Figure. Barbara Stew... - Click to enlarge in new windowFigure. Barbara Stewart, a nurse with the Nurses for Newborns program, examines baby Keshawn Vaughn during a home visit. Photo by Dana Johnson / Vanderbilt University Medical Center.

Researchers assigned 1,154 new mothers who intended to breastfeed their babies either to receive a home nursing visit within 48 hours of discharge or to make a timely office visit. They then surveyed participants by telephone at two weeks, two months, and six months after release from the hospital. Overall, both groups had similar rates of hospital readmission and ED visits. Mothers who were visited by nurses at home were more likely to breastfeed, and they felt more confident about their parenting skills than those seen at physicians' offices.

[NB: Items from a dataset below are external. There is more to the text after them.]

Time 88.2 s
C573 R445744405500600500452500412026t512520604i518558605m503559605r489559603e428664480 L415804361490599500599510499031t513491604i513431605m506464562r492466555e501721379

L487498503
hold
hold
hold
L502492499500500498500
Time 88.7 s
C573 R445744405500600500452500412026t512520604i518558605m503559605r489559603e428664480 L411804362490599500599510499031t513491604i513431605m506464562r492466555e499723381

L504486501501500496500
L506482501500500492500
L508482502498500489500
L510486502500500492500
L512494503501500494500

Home visits took about an hour on average and were performed by nurses with an average of 21 years' experience in maternal-child health. Infants were checked for newborn jaundice with a transcutaneous bilirubin meter, and the nurses drew blood if necessary. Nurses helped mothers with breastfeeding concerns and advised them about safe infant sleeping and feeding habits, as well as the nutritional and exercise needs of new mothers. They conducted psychosocial assessments and, according to study leader Ian Paul (responding in an e-mail to AJN), made referrals to community-based programs when indicated.

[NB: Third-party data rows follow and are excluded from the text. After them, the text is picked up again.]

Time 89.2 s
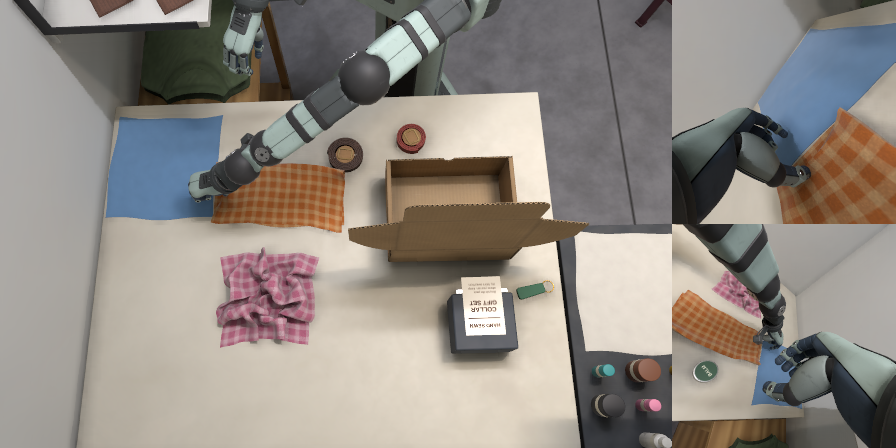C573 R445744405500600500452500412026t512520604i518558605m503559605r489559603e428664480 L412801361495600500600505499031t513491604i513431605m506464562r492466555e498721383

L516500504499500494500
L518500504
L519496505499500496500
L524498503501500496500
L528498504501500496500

Home newborn visits are an alternative that can bridge the gap between nursery care and primary care, especially in areas where access to timely postdischarge care is limited. "Many health care providers are not aware that this service is available," said Paul. "Our paper supports home visits as a good model of care."-Carol Potera




Paul IM, et al. Arch Pediatr Adolesc Med. 2011 Nov 7, [Epub ahead of print].